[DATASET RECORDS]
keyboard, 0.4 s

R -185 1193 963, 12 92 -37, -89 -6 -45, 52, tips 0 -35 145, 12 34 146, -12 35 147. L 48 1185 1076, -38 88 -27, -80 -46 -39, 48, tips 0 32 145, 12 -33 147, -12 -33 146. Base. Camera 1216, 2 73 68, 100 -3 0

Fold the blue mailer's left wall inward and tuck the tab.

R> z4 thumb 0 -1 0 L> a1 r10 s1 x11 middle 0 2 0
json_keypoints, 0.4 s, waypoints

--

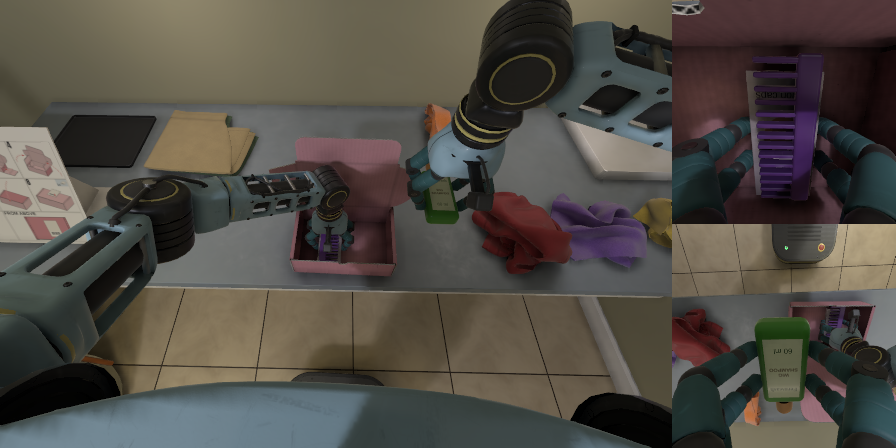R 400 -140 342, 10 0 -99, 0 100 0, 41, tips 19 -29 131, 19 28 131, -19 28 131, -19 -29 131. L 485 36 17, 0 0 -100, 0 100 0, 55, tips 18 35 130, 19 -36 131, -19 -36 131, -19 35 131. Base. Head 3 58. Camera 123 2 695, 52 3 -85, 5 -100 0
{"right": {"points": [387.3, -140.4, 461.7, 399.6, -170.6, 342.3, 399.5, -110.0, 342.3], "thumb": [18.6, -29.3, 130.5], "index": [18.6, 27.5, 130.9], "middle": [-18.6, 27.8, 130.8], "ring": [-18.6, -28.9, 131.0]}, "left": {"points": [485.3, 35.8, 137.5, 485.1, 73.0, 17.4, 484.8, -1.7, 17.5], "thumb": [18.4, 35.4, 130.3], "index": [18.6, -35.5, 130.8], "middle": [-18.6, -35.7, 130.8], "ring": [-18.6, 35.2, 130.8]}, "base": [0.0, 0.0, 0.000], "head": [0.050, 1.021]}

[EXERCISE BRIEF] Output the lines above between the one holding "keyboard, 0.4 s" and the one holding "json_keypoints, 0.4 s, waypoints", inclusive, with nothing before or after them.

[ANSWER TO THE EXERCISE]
keyboard, 0.4 s

R -185 1193 963, 12 92 -37, -89 -6 -45, 52, tips 0 -35 145, 12 34 146, -12 35 147. L 48 1185 1076, -38 88 -27, -80 -46 -39, 48, tips 0 32 145, 12 -33 147, -12 -33 146. Base. Camera 1216, 2 73 68, 100 -3 0

Fold the blue mailer's left wall inward and tuck the tab.

R> z4 thumb 0 -1 0 L> a1 r10 s1 x11 middle 0 2 0
json_keypoints, 0.4 s, waypoints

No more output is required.